Last week, we discussed a class of medications called “statins.” This week, I’d like to discuss an even broader class: “blood thinners,” a term that reflects how physicians often use non-medical words to describe medications or medical conditions. Blood thinners refers generally to a variety of drugs that alter the tendency of blood to clot and includes antiplatelet agents and anticoagulants (also known as antithrombotics). We call these agents blood thinners because—in decreasing the tendency of blood to clot—they make the blood seem thinner when a person is bleeding.
In actuality, the blood is not thinned by these agents as it flows through the blood vessels inside the body. But when a person has a cut or has blood drawn, the blood doesn’t thicken as quickly. It comes out of the body no “thinner” than a person who is not on these agents, but it stays liquid longer, as it is more difficult for clot to form. This is how these agents prevent bad things from happening—like heart attacks, strokes or pulmonary emboli (clots in the lungs).

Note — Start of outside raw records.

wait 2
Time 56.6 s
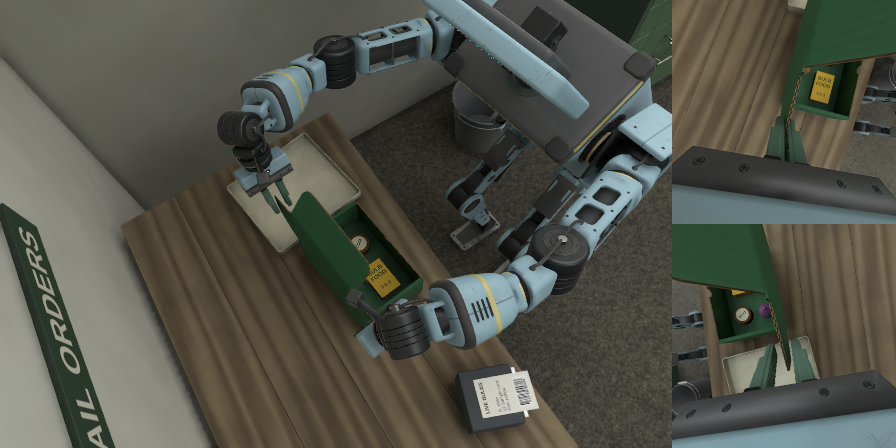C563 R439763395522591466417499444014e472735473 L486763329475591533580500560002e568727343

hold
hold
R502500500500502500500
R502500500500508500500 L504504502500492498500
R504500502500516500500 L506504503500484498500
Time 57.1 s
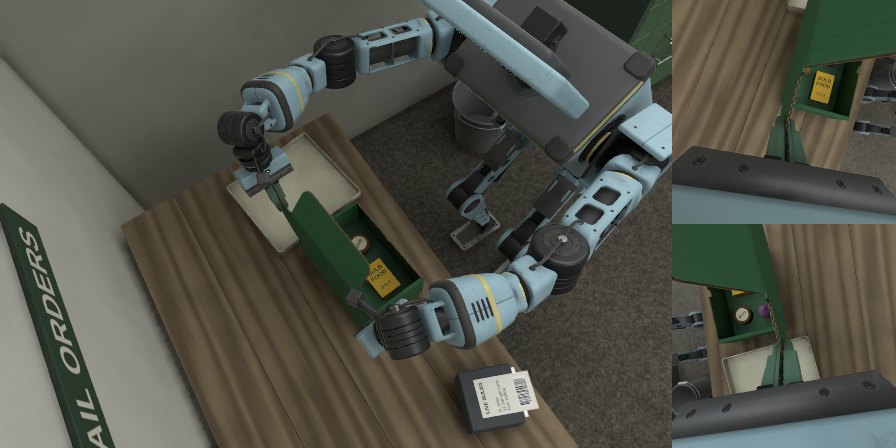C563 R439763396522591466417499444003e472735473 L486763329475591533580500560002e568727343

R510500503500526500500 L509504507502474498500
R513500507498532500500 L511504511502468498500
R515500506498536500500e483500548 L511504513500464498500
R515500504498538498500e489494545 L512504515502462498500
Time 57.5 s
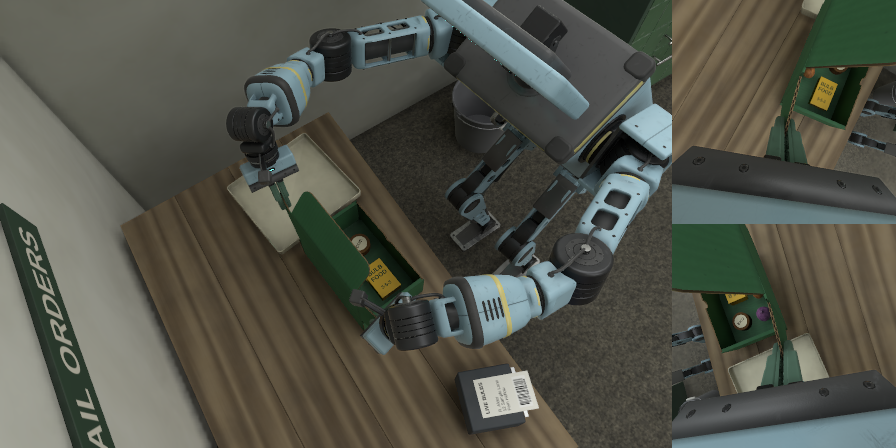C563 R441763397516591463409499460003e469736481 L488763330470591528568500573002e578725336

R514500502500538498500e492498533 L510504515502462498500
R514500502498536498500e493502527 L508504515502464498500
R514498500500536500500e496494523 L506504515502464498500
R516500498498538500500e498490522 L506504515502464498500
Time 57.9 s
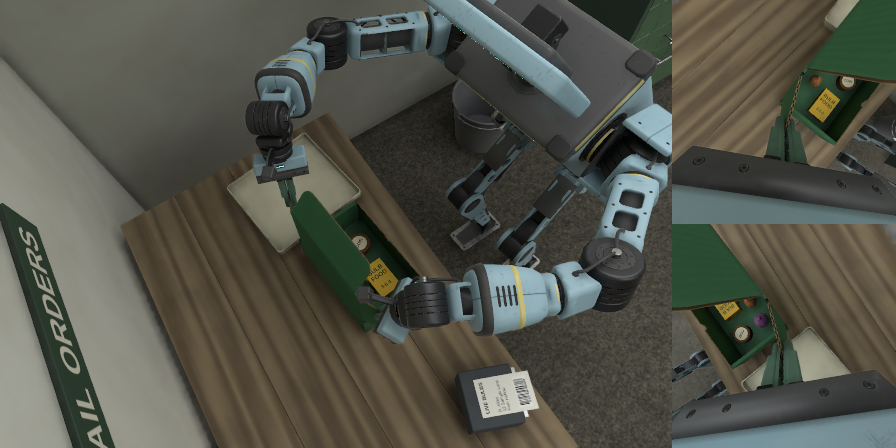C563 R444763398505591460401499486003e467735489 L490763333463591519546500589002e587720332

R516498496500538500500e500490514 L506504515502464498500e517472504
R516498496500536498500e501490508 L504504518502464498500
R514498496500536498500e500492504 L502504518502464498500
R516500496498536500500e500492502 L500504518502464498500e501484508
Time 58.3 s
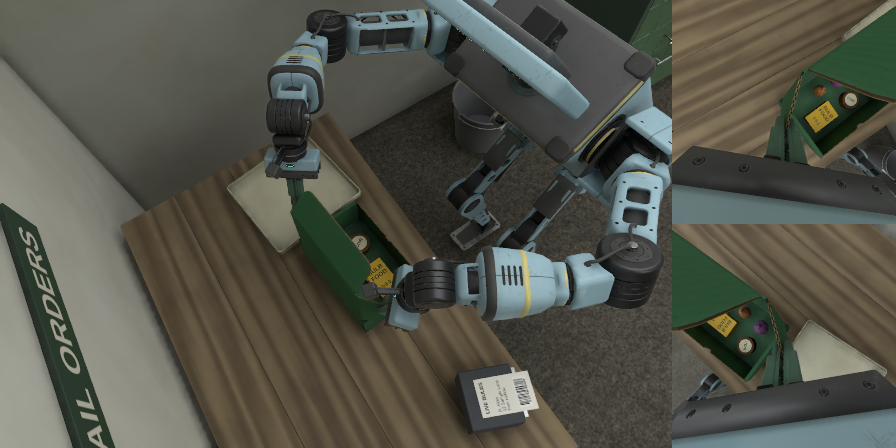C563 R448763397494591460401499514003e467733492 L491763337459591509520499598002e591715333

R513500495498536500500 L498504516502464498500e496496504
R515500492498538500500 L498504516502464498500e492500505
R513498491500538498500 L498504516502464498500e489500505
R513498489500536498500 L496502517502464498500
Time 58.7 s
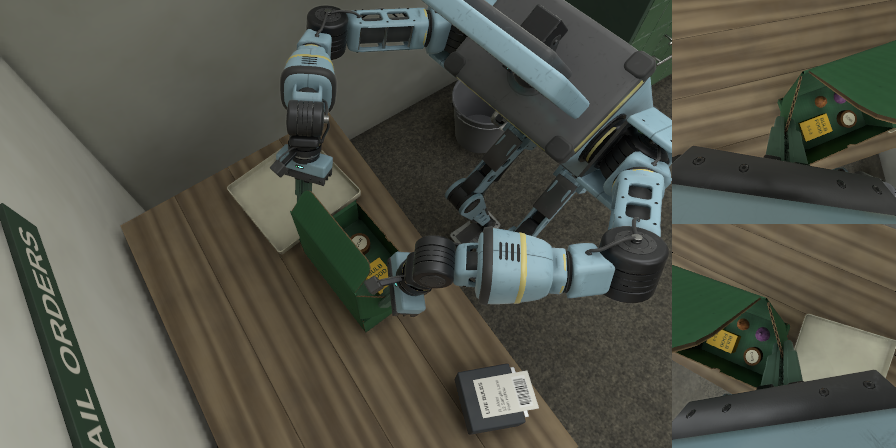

Another misconception is that a person feels colder when they are on these drugs, believing that the “thin” blood is not as warm. But the body temperature doesn’t change in people who take blood thinners and, as discussed above, the blood isn’t actually thinner (inside the body) in the first place.
Antiplatelet agents make platelets less “sticky,” less likely to clump together, decreasing the tendency for clot to form. Platelets float around in the bloodstream as small little sacks of various molecules. They don’t do anything until they are activated, generally due to injury to a blood vessel, at which point they attach to one another, forming a kind of dam. Antiplatelet agents include one of the oldest drugs still in use: aspirin. In addition, clopidogrel (former brand name Plavix™), prasugrel (brand name Effient™) and ticagrelor (brand name Brilinta™) are all antiplatelet agents.
Anticoagulants work on another part of the clotting system—the clotting factors. These are molecules that are in the blood and, like platelets, become activated when a blood vessel is injured. Anticoagulants include warfarin (common brand name Coumadin™), apixaban (brand name Eliquis™), rivaroxaban (brand name Xarelto™), and dabigatran (brand name Pradaxa™). IV anticoagulants include heparin and enoxaparin (brand name Lovenox™).
One way to look at these two systems is to think of clotting factors as the scaffolding of the clot, with the platelets being the cement. Because different medical conditions that lead to clot formation involve the clotting factors versus platelets to a greater or lesser extent, we have found that antiplatelet agents and antithrombotics work better for one condition versus another. Antithrombotic agents are used to treat or prevent clot in the veins (deep vein thrombosis or “DVT”) and lungs (pulmonary embolism). They are also used to prevent strokes in patients who have atrial fibrillation. On the other hand, antiplatelet drugs are commonly used in people who have had heart attacks or stents, lowering the risk of recurrent heart attacks or clot from forming in the stent and closing it off. Of note, it is very important for anyone who has a stent never to stop their antiplatelet medication without discussing it with their cardiologist. Aspirin and Plavix are also used to lower the risk of strokes in people who have had one in the past. But they are minimally effective in reducing strokes caused by atrial fibrillation.
All these drugs are quite potent and can cause bleeding problems. The challenge that we face is to use the right combination and right doses to maximize their ability to prevent harm and minimize the possibility of causing harm. We continue to gather information in clinical trials to optimize this balance. But, as I have emphasized time and again in these blogs, the art of medicine plays an important role.